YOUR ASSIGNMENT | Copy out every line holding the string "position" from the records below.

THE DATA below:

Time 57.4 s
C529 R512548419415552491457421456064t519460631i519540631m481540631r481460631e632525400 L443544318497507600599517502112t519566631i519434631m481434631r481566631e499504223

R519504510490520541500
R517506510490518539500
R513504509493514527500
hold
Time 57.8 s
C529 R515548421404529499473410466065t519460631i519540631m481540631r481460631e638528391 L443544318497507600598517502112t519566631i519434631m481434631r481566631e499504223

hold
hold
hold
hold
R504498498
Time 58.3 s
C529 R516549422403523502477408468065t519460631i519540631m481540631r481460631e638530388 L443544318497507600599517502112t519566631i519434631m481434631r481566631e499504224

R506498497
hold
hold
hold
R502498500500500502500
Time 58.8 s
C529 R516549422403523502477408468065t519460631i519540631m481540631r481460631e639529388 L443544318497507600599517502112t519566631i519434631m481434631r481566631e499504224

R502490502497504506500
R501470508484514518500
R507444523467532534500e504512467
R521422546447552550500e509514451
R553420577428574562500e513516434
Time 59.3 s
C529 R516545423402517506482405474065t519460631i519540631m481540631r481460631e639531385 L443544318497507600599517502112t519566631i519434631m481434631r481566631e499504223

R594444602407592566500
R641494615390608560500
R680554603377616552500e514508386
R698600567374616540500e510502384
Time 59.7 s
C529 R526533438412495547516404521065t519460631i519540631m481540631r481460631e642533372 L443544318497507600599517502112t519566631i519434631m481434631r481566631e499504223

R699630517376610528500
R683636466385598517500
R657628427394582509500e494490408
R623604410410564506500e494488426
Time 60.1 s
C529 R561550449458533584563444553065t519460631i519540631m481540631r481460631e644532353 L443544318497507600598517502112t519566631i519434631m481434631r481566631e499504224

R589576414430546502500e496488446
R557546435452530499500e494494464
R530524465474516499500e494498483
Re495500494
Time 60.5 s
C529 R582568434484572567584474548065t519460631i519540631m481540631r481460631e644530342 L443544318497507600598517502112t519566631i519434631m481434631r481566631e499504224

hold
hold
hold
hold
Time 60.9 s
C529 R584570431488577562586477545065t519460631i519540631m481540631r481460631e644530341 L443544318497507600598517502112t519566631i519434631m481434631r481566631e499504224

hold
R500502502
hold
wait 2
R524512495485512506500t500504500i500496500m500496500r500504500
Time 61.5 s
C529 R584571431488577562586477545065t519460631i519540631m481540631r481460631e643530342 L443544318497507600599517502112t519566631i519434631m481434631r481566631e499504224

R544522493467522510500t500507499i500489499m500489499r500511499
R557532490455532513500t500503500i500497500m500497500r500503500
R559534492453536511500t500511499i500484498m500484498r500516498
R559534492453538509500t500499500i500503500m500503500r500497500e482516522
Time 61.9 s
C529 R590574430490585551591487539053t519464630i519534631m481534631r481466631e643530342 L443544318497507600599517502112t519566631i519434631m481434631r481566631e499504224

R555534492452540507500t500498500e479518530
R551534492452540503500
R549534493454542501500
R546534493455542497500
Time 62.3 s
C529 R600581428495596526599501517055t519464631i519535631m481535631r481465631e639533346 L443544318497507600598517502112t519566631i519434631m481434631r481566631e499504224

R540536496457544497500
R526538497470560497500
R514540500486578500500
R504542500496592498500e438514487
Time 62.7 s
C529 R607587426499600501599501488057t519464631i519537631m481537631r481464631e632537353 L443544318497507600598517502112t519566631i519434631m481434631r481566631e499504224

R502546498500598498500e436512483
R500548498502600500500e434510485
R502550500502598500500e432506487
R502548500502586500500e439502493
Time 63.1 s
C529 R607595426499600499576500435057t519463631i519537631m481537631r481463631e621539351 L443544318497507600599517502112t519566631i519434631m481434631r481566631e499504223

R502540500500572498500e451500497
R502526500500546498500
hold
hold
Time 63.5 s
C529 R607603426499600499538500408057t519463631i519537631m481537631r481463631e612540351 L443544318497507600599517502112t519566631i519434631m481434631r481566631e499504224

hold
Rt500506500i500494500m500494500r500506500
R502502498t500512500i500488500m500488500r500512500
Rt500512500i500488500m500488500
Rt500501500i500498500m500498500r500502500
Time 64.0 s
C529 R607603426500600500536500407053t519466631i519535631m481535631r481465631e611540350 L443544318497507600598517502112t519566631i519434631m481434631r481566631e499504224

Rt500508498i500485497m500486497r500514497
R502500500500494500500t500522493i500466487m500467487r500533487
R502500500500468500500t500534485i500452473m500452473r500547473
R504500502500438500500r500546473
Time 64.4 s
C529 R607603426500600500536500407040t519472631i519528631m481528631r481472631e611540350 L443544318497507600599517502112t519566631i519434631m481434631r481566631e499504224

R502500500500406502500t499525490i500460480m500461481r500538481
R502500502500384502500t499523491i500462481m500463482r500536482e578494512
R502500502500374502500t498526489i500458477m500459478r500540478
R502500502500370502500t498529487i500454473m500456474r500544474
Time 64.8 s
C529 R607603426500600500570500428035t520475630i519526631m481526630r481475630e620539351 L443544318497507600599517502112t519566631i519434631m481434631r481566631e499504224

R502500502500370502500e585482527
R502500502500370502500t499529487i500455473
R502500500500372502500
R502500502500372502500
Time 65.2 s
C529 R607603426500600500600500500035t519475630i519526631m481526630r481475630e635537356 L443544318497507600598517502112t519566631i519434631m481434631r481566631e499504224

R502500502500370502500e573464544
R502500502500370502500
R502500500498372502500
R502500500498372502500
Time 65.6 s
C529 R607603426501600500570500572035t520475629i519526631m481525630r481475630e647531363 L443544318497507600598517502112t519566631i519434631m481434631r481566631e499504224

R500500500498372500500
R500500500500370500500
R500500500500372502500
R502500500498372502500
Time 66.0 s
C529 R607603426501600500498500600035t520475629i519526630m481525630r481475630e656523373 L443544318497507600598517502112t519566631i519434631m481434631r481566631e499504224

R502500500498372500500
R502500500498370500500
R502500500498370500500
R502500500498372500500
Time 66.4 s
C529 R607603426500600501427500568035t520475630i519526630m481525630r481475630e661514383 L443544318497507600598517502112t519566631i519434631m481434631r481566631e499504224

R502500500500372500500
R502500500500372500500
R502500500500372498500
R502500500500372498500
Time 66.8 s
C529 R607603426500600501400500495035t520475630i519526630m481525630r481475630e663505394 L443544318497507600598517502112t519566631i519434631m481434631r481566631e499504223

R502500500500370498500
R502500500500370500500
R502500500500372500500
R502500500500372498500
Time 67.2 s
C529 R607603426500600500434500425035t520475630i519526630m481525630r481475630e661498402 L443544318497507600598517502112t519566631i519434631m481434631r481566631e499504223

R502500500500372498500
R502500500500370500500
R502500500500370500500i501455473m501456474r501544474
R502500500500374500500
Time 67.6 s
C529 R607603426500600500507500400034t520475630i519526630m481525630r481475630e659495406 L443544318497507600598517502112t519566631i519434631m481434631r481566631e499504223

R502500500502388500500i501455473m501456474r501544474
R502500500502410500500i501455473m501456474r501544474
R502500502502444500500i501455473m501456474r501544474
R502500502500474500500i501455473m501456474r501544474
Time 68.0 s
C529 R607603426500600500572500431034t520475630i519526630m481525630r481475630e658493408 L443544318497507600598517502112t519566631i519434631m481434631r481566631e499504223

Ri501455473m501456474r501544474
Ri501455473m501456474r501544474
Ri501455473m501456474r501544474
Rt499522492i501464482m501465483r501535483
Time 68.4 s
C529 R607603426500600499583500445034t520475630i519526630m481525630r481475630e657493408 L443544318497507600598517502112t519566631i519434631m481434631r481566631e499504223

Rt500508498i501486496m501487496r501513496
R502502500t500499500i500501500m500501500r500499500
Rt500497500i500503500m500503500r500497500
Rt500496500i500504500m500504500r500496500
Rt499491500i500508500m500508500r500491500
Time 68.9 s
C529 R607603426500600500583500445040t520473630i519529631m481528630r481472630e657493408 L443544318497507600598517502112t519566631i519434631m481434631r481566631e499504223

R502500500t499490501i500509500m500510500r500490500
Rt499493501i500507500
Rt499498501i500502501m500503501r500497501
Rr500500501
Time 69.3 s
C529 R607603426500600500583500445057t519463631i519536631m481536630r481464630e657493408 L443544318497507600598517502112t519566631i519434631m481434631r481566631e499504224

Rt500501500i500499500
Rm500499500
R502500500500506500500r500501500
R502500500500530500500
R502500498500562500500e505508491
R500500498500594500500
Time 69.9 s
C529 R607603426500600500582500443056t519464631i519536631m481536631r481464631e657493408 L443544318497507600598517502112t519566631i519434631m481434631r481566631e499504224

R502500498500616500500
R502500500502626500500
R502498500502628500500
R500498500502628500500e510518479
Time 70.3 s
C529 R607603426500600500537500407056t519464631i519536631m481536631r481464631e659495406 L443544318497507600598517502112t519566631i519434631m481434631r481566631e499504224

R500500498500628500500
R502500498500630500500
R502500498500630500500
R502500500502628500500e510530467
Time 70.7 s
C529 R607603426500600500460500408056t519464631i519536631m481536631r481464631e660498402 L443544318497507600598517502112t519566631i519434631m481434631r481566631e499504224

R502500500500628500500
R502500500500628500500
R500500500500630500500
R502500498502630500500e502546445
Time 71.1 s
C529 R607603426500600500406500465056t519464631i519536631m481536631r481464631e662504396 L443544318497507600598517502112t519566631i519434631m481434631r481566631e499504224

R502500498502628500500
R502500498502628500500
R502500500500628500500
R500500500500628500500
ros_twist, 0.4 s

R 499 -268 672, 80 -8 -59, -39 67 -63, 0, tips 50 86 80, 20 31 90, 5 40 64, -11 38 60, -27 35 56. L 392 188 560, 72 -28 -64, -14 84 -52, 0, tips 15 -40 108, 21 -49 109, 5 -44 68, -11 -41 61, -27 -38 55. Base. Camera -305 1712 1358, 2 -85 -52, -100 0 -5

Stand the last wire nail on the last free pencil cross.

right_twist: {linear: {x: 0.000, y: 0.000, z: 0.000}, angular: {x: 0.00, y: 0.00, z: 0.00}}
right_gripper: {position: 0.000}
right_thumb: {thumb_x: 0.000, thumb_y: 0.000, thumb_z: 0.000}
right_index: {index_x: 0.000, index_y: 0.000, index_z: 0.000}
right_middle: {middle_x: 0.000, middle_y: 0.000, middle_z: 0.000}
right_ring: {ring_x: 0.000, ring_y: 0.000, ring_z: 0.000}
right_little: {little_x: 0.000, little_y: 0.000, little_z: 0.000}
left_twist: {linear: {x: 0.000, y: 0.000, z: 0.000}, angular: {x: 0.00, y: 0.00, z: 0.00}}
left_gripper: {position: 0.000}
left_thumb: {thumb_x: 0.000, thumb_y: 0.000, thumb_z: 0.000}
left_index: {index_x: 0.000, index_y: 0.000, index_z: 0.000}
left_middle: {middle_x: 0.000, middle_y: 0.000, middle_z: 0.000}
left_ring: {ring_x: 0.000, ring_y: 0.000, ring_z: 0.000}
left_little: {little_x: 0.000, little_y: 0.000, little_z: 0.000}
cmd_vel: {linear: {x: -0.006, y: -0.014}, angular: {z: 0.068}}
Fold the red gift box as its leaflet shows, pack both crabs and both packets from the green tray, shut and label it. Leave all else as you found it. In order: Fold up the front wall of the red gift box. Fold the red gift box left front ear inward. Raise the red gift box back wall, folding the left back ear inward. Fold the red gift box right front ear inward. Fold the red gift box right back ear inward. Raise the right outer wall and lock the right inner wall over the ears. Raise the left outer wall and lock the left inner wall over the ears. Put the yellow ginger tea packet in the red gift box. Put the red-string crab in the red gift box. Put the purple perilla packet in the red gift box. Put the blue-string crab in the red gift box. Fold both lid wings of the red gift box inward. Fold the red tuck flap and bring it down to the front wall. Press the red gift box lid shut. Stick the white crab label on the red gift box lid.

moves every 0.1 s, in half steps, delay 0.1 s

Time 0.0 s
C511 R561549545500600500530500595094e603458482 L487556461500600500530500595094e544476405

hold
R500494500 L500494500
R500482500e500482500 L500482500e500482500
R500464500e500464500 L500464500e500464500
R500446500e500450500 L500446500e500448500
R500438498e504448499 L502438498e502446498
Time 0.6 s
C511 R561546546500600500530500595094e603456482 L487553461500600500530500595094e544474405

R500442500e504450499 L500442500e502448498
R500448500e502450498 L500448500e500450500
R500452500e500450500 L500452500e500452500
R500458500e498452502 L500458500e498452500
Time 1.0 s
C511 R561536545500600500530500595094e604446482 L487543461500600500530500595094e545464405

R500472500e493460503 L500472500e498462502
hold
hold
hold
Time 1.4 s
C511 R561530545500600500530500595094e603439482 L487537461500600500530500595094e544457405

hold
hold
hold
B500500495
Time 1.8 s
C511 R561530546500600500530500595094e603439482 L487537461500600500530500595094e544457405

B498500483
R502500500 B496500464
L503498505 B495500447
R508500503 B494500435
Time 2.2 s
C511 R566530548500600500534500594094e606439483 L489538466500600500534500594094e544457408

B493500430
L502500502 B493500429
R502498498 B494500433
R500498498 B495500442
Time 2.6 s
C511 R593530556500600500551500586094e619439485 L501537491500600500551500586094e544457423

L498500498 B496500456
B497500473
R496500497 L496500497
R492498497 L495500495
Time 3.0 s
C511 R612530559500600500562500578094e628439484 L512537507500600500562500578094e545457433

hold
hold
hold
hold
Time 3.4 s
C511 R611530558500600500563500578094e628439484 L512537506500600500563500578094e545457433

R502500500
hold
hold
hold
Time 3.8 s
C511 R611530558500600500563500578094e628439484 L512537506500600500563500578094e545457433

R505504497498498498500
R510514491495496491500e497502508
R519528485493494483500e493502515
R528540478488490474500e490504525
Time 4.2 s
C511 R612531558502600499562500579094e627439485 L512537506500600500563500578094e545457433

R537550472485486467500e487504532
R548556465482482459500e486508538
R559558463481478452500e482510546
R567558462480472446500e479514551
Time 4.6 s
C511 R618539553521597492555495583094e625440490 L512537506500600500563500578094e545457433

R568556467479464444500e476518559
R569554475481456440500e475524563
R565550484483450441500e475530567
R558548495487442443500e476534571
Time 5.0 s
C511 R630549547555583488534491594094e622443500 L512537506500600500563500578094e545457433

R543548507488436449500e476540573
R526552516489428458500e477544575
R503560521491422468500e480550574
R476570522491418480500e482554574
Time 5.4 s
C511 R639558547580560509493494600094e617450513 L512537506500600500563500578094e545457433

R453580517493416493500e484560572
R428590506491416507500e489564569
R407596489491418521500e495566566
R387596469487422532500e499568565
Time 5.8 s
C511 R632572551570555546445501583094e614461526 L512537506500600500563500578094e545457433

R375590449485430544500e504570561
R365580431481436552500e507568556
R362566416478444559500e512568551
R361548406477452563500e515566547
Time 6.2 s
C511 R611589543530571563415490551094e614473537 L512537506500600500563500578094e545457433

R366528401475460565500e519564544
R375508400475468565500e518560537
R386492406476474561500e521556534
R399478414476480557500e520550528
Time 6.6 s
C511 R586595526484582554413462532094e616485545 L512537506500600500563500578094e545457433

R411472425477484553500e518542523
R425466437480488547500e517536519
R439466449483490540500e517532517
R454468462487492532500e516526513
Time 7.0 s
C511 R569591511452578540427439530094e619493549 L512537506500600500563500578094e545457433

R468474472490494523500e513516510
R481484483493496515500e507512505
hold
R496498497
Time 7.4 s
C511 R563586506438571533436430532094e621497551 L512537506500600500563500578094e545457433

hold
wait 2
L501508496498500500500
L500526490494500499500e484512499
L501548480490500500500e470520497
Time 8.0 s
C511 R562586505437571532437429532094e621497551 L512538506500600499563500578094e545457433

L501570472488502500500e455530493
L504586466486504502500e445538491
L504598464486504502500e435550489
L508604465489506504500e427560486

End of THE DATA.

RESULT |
right_gripper: {position: 0.000}
left_gripper: {position: 0.000}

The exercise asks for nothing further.